Question

A prism of refractive index $\mu$ and angle A is placed in the minimum deviation position. If the angle of minimum deviation is A, then the value of A in terms of $\mu$ is:

• A. $si{n}^{-1}\left(\frac{\mu }{2}\right)$
• B. $si{n}^{-1}\sqrt{\frac{\mu -1}{2}}$
• C. $2co{s}^{-1}\left(\frac{\mu }{2}\right)$
• D. $2co{s}^{-1}\left(\frac{\mu }{8}\right)$

Answer 1

Answer: (C)

$2co{s}^{-1}\left(\frac{\mu }{2}\right)$

We can use the formula: $\mu =\frac{sin\left(\frac{A+D}{2}\right)}{sin\left(\frac{A}{2}\right)}$ where $D$ is angle of minimum deviation and $A$ is angle of prism.

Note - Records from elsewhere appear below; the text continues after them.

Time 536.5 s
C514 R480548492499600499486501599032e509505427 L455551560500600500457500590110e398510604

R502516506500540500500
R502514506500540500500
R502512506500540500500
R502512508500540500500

According to given condition $A=D$

$\therefore$ $\mu =\frac{sin\left(\frac{A+A}{2}\right)}{sin\left(\frac{A}{2}\right)}$

$\mu =\frac{sin\left(A\right)}{sin\left(\frac{A}{2}\right)}$

$\mu =\frac{2sin\left(\frac{A}{2}\right)cos\left(\frac{A}{2}\right)}{sin\left(\frac{A}{2}\right)}$

$\mu =2cos\left(\frac{A}{2}\right)$

$\therefore$ $A=2{\cos }^{-1}\left(\frac{\mu }{2}\right)$ which is the required solution.